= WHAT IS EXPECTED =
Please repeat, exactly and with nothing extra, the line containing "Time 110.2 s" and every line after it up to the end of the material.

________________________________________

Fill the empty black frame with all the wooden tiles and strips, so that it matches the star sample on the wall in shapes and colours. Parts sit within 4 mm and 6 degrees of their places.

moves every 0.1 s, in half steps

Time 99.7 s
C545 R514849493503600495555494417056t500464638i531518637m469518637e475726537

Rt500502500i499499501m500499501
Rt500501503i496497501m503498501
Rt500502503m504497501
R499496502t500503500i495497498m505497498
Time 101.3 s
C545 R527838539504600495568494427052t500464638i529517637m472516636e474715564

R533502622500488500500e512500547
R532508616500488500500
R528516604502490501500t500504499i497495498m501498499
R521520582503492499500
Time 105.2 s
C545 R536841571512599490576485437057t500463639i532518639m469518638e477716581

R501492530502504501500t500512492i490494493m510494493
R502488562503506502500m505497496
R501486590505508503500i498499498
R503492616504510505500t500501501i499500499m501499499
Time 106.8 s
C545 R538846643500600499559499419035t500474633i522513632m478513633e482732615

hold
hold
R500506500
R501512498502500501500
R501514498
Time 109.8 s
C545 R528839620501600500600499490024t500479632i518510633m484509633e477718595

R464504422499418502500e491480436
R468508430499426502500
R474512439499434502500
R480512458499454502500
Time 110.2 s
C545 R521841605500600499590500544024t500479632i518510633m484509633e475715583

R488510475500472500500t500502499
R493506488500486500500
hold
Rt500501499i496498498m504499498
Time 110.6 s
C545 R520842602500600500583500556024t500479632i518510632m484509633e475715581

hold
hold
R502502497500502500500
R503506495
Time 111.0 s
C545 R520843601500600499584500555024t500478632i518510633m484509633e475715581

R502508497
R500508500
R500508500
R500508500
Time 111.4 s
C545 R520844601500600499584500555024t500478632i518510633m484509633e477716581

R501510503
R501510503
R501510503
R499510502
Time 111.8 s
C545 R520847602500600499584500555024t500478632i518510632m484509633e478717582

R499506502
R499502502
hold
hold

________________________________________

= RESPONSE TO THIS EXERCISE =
Time 110.2 s
C545 R521841605500600499590500544024t500479632i518510633m484509633e475715583

R488510475500472500500t500502499
R493506488500486500500
hold
Rt500501499i496498498m504499498
Time 110.6 s
C545 R520842602500600500583500556024t500479632i518510632m484509633e475715581

hold
hold
R502502497500502500500
R503506495
Time 111.0 s
C545 R520843601500600499584500555024t500478632i518510633m484509633e475715581

R502508497
R500508500
R500508500
R500508500
Time 111.4 s
C545 R520844601500600499584500555024t500478632i518510633m484509633e477716581

R501510503
R501510503
R501510503
R499510502
Time 111.8 s
C545 R520847602500600499584500555024t500478632i518510632m484509633e478717582

R499506502
R499502502
hold
hold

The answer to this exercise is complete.